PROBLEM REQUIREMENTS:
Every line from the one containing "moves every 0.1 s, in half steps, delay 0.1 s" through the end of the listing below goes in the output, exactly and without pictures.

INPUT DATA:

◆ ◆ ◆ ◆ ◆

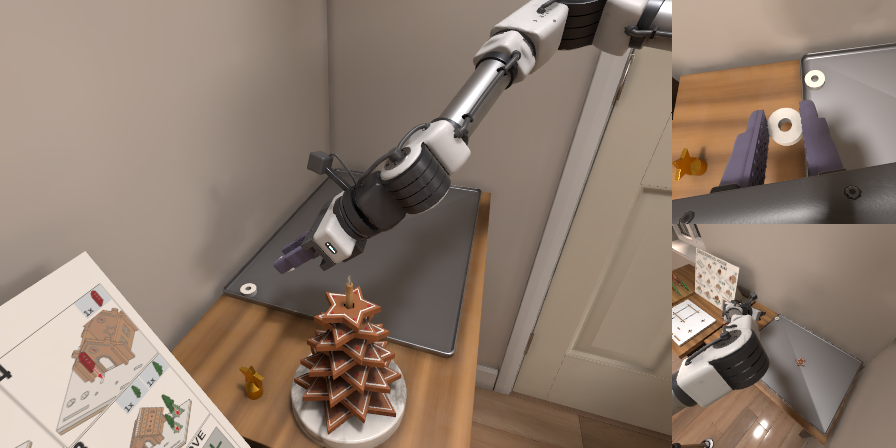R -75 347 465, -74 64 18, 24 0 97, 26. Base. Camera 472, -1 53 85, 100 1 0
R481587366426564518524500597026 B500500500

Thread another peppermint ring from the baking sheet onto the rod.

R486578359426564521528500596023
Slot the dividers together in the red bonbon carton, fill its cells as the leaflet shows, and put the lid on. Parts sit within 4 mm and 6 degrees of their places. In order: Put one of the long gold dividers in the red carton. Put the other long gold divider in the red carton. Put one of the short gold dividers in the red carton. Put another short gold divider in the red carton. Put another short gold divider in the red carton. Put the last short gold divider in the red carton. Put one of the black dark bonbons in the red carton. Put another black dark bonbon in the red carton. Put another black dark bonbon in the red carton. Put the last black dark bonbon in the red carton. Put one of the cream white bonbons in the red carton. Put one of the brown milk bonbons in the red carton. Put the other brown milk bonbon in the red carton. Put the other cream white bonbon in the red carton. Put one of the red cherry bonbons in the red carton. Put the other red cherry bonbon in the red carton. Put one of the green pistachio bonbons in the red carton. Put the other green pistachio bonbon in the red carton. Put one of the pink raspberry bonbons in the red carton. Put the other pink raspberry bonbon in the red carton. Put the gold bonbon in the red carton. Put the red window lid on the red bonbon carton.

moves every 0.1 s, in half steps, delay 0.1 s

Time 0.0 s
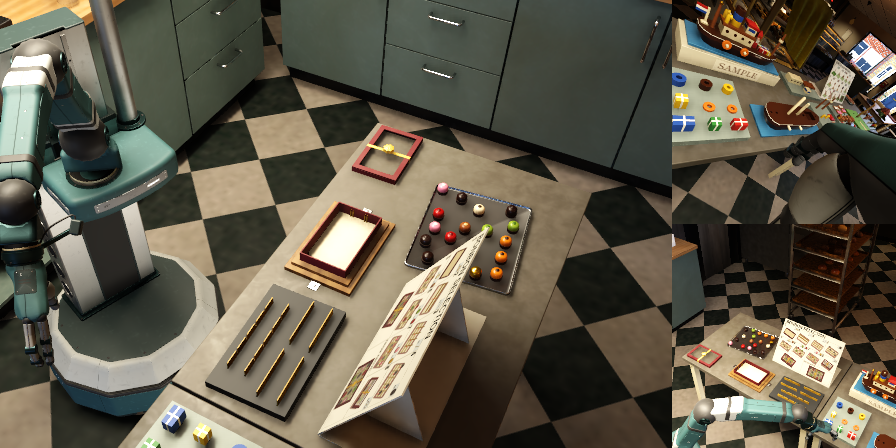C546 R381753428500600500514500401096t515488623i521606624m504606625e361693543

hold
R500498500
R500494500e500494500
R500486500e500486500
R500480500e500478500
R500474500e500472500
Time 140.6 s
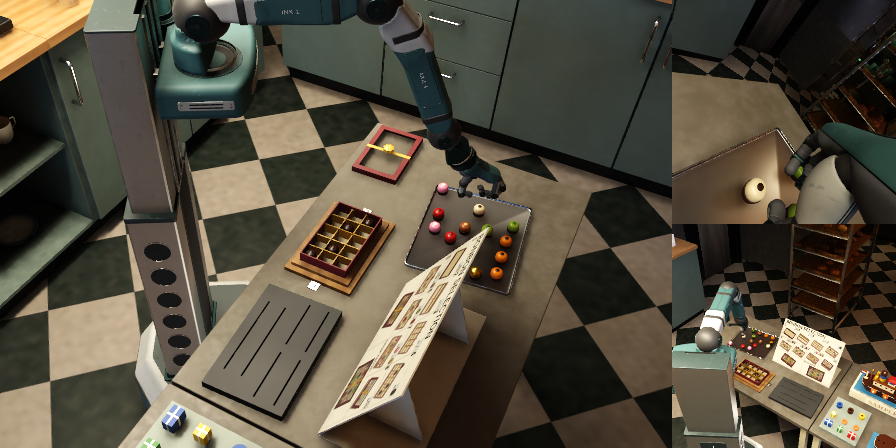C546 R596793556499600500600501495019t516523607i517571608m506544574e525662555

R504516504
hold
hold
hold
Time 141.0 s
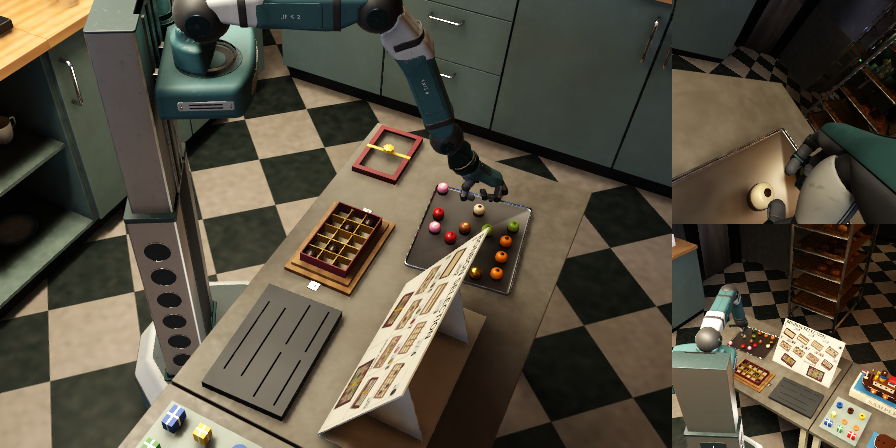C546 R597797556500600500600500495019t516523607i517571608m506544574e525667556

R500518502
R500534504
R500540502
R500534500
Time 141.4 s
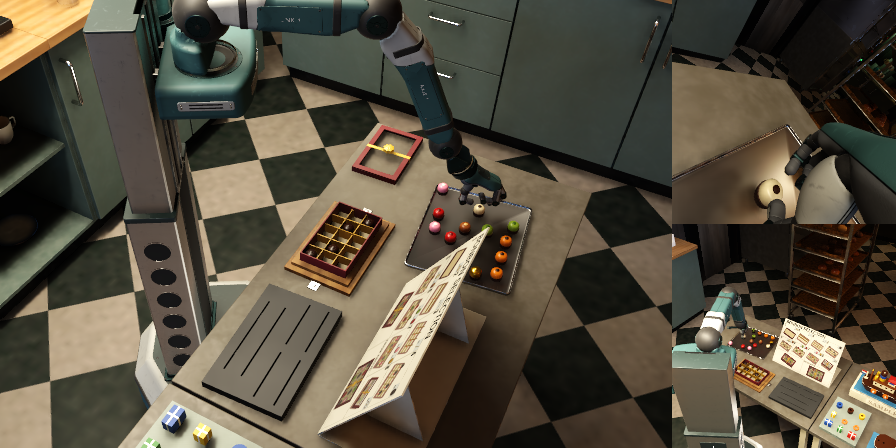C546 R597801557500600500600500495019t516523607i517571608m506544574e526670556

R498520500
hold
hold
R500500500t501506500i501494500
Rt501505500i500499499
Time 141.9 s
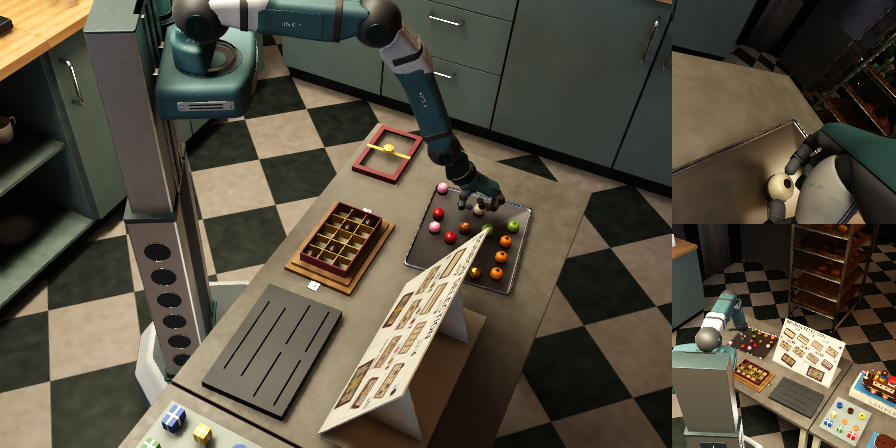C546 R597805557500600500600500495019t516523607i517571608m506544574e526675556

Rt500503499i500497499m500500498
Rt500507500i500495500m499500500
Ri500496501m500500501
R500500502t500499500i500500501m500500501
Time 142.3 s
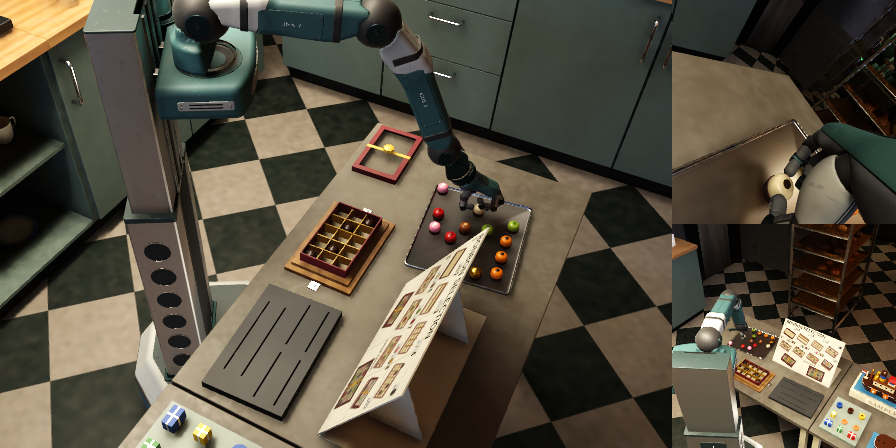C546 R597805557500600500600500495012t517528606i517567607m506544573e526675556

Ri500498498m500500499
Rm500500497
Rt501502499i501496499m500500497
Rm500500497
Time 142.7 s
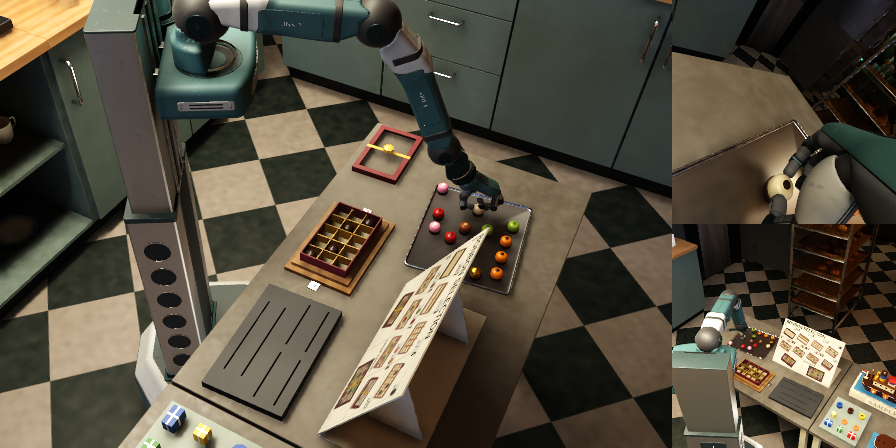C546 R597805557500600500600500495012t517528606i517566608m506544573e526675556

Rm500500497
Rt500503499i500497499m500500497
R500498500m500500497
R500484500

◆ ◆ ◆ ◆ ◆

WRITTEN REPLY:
moves every 0.1 s, in half steps, delay 0.1 s

Time 0.0 s
C546 R381753428500600500514500401096t515488623i521606624m504606625e361693543

hold
R500498500
R500494500e500494500
R500486500e500486500
R500480500e500478500
R500474500e500472500
Time 140.6 s
C546 R596793556499600500600501495019t516523607i517571608m506544574e525662555

R504516504
hold
hold
hold
Time 141.0 s
C546 R597797556500600500600500495019t516523607i517571608m506544574e525667556

R500518502
R500534504
R500540502
R500534500
Time 141.4 s
C546 R597801557500600500600500495019t516523607i517571608m506544574e526670556

R498520500
hold
hold
R500500500t501506500i501494500
Rt501505500i500499499
Time 141.9 s
C546 R597805557500600500600500495019t516523607i517571608m506544574e526675556

Rt500503499i500497499m500500498
Rt500507500i500495500m499500500
Ri500496501m500500501
R500500502t500499500i500500501m500500501
Time 142.3 s
C546 R597805557500600500600500495012t517528606i517567607m506544573e526675556

Ri500498498m500500499
Rm500500497
Rt501502499i501496499m500500497
Rm500500497
Time 142.7 s
C546 R597805557500600500600500495012t517528606i517566608m506544573e526675556

Rm500500497
Rt500503499i500497499m500500497
R500498500m500500497
R500484500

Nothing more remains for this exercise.